Using the exercise routine planning you need to be careful.
Should you over plan it you will discourage yourself because after each workout
you will be too tired. However in case your plan is too light you are not going
to achieve much progress and youll be disappointed because of the failed
results.
Illustration of weekly workout routine
At beginning of the workout schedule attempt to workout
three times each week and spread your workout routine for your major parts of
the body, throughout the selected days, to coach them weekly.

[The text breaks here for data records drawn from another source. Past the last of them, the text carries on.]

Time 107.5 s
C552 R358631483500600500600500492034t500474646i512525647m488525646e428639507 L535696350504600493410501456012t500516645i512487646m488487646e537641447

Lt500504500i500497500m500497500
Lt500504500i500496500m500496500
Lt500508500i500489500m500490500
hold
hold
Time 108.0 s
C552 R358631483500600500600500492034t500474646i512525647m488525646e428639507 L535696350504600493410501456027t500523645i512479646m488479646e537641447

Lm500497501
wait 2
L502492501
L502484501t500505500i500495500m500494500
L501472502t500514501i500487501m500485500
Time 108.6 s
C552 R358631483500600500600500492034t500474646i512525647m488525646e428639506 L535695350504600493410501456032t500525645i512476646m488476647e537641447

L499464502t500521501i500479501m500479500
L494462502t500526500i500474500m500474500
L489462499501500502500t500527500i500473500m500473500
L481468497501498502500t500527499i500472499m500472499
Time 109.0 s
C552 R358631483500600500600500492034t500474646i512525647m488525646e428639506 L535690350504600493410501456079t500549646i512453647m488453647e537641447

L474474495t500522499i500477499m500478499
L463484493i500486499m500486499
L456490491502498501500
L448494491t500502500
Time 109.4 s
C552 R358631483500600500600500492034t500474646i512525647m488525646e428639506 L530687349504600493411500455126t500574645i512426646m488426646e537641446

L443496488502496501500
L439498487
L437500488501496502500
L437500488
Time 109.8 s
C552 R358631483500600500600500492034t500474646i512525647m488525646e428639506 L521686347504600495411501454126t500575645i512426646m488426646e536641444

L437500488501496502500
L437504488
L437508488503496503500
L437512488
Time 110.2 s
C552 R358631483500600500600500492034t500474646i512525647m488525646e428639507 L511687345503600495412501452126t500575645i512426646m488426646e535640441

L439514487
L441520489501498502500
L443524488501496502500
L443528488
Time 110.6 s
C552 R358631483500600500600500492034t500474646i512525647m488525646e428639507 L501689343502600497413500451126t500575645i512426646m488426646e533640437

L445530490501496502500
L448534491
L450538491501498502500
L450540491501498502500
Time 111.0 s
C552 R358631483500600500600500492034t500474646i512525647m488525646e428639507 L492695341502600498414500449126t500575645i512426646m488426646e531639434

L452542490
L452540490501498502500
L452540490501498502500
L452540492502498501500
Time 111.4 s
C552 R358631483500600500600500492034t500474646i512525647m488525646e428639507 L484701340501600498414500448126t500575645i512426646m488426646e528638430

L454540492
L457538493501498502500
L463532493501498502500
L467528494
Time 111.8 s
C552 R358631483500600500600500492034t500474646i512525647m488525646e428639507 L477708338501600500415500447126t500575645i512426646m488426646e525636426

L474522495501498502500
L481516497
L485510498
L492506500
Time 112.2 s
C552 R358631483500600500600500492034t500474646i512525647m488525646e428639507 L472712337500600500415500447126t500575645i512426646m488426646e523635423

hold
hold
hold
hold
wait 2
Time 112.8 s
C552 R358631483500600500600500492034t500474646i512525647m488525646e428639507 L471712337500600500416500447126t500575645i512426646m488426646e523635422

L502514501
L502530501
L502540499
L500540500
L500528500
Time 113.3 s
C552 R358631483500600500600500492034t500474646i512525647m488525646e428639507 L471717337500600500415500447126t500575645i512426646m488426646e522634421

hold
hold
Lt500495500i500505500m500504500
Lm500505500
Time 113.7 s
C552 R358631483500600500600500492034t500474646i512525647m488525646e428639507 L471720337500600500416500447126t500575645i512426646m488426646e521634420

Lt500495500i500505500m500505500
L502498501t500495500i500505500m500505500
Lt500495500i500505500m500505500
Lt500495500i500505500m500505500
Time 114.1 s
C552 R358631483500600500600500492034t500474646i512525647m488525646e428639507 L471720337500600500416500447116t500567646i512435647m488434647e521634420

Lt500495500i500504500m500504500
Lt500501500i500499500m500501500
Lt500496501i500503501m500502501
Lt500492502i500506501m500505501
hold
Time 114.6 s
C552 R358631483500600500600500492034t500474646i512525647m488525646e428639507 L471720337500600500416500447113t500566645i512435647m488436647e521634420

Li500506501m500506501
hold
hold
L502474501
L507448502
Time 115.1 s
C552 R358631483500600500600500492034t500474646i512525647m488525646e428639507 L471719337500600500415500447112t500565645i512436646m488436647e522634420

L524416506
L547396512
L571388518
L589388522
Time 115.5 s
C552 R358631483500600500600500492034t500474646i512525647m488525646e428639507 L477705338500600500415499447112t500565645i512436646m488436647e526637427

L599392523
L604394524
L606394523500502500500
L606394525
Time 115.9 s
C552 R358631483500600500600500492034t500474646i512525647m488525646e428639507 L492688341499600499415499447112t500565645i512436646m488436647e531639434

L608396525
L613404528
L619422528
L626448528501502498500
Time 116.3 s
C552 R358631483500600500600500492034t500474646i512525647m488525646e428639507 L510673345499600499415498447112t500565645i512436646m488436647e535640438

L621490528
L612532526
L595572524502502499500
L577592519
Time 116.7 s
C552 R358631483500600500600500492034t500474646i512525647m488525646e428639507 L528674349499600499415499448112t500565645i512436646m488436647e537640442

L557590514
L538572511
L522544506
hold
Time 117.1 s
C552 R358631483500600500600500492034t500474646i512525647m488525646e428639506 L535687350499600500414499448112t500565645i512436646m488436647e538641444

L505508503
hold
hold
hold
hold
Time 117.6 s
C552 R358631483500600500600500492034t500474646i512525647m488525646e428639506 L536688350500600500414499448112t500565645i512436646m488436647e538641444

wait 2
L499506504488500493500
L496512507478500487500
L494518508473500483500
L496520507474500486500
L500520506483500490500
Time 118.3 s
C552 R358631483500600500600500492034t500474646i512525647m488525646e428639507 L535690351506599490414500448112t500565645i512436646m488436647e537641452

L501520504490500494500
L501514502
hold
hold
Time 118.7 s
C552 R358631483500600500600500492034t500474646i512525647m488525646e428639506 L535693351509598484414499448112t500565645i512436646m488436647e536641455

Each major body part, after each workout, should receive
lots of time to recuperate itself also it should not be trained twice inside
the weekly workout schedule. Exceptions are parts of the body like abdominals,
calves, lower back etc.
Illustration of How to split your body parts
During the three day per week workout schedule heres an
example of 1 exercise routine.
Monday: chest, back and abdominals
Wednesday: Legs, calves and abdominals
Saturday: biceps, triceps, shoulders and abdominals
Illustration of how you can train each body parts
The safest thing for beginners to start their workout
routine is light weights as their body needs to get accustomed to the extra
stress/load from the weight resistant training and the person has to feel how
the weight training is going to impact his/her entire body.
Weight training may have different impact on different
people. On those people who are from shape it will have huge impact. Example:
they will have soar muscles and also at the beginning of their workout
schedule, after each workout, they will be very tired, and they could even
begin to feel pain in their joints. Each one of these symptoms are the
indications that the person is out of shape and he/she shocked his/her muscles by
weight lifting. If the person keeps weight lifting, the right way, all these
symptoms will appear reduced and all those week muscles will become strong and
theyll cope with the load resistant exercise.
Please note that there is a distinction between soar muscles
or body pain. If on your workout you encounter any body pain, pulled muscle
etc., you should immediately speak to your family physician.